The Guenther House is a restaurant, museum and store located at 205 E. Guenther Street in the King William neighborhood of the Bexar County city of San Antonio in the U.S. state of Texas. Currently operated by C. H. Guenther and Son. Inc., the home was originally built as a private residence in 1859 by Pioneer Flour Mills founder Carl Hilmar Guenther. It was listed on the National Register of Historic Places listings in Bexar County, Texas on October 11, 1990.
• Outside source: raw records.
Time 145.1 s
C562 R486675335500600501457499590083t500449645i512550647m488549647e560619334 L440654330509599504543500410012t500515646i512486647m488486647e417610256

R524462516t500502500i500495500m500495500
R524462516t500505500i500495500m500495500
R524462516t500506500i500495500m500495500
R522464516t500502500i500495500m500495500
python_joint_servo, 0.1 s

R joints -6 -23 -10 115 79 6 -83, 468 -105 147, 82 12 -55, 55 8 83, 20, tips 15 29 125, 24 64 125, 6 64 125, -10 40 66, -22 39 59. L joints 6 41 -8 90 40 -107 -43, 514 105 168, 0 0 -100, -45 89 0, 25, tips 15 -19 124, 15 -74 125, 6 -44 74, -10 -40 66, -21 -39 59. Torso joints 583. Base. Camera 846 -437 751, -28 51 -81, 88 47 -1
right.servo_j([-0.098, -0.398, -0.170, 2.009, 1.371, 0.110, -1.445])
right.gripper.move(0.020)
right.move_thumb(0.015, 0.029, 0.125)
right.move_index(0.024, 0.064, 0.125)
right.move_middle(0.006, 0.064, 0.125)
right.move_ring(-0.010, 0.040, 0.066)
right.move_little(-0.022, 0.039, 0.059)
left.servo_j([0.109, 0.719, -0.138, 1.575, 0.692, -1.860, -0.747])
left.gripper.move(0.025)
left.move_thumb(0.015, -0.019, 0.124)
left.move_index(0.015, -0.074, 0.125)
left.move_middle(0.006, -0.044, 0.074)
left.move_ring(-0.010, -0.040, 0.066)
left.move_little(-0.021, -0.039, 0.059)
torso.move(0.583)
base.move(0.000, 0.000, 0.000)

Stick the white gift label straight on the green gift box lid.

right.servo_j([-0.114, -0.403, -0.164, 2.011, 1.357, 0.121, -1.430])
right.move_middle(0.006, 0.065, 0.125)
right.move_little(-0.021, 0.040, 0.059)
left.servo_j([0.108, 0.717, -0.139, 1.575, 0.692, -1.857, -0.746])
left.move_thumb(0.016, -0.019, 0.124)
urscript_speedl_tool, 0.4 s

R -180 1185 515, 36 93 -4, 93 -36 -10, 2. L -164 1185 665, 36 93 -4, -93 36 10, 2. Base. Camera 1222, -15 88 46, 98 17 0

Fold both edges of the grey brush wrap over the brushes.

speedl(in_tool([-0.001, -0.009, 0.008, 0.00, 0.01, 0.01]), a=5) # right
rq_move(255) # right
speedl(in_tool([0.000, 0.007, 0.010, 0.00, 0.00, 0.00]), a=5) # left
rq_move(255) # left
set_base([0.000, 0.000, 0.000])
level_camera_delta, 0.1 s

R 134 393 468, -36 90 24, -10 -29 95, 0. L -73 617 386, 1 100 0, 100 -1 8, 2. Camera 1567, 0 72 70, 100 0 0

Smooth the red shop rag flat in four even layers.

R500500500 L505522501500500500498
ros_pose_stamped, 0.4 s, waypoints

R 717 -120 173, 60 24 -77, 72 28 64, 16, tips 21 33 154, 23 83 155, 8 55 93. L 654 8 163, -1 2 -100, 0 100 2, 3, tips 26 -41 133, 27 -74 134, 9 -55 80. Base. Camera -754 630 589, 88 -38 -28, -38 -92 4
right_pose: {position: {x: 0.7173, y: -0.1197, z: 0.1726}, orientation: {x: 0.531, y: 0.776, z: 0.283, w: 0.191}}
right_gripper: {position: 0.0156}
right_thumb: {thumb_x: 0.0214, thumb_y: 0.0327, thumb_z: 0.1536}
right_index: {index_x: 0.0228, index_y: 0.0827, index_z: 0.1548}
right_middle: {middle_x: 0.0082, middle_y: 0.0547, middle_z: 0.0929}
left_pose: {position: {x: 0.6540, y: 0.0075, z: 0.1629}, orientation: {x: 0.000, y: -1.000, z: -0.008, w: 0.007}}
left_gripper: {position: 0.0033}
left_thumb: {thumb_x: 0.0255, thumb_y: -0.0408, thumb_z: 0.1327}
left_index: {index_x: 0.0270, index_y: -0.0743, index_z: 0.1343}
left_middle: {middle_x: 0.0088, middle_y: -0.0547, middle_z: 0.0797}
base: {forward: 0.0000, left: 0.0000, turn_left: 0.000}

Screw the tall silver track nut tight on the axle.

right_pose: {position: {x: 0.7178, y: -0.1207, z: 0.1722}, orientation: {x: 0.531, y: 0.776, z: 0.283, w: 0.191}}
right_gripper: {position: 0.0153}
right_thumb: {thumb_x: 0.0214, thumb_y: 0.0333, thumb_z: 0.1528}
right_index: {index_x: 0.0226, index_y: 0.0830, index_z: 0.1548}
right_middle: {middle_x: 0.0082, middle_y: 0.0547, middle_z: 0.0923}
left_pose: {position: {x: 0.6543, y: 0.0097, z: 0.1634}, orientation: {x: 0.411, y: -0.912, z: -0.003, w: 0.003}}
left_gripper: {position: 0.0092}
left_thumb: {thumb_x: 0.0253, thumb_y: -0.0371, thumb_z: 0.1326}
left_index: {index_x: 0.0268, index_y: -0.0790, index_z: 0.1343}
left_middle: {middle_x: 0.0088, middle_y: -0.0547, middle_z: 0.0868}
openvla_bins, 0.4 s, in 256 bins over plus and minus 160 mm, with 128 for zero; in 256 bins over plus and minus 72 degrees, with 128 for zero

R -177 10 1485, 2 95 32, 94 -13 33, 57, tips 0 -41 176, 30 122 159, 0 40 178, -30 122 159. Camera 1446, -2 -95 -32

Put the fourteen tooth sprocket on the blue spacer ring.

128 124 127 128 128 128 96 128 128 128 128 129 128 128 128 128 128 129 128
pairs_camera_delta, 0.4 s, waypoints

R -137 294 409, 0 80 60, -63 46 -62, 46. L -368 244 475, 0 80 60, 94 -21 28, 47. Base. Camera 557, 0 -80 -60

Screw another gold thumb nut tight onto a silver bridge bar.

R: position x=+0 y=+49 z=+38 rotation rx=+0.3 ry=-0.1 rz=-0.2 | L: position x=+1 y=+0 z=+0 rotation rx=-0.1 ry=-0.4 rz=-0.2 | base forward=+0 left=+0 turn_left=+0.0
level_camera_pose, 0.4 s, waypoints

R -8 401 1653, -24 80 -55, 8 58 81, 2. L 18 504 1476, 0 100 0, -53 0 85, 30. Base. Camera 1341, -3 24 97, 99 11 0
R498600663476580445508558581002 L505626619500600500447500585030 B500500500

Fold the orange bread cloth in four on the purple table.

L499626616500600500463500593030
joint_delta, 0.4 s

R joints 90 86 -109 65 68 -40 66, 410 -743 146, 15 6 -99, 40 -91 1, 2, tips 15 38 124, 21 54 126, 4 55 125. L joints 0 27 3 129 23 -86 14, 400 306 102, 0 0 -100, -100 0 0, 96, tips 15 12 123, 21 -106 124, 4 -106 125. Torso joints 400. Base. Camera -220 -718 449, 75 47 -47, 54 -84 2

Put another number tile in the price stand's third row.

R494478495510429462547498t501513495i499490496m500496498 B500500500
==C.H.Guenther personal life and background==
Carl Hilmar Guenther (1826–1902) was one of eight children born to millwright Carl Gottfried Guenther and his wife Johanne Rosina Koerner Guenther on March 19, 1826, in Weißenfels, Germany. Like his father, he had been trained to be a millwright, and in 1844 became a member of the guild of master millwrights in Europe. He also had trade skills as a cabinet maker and stonemason. In 1848, Guenther traveled to the United States. Guenther declared his intention to become a United States citizen on June 28, 1851. Citizenship was granted to him on October 8, 1854. He became a Justice of the Peace in 1856. On October 7, 1855, Guenther married Dorothea Pape. The couple had seven children.

==Emigration to Texas==
Guenther's first visit to the United States was in 1848 through the port of New York with a sojourn in Wisconsin before returning to Germany. Three years later, Guenther returned through Indianola, Texas, at the time a major entry port for German immigrants.

===Gillespie County===
He relocated southwest of Fredericksburg at Live Oak Creek, near the present site of Lady Bird Johnson Municipal Park, and began constructing his dream of a gristmill. His steam-operated mill was built with imported French millstones. Inclement weather conditions came close to washing away the unfinished mill in a flood. Nevertheless, Guenther persevered and completed what would become known as Pioneer Flour Mills, a wheat and corn operation that served the area residents of Gillespie County.

===San Antonio===
Recurring periods of alternating floods and drought prompted Guenther in 1859 to reassess his situation. After seeing the need for mills to serve San Antonio's growing population, Guenther made the decision to move his base of operations there The site for his new mill would be on land directly adjacent to what became known as the King William Historic District.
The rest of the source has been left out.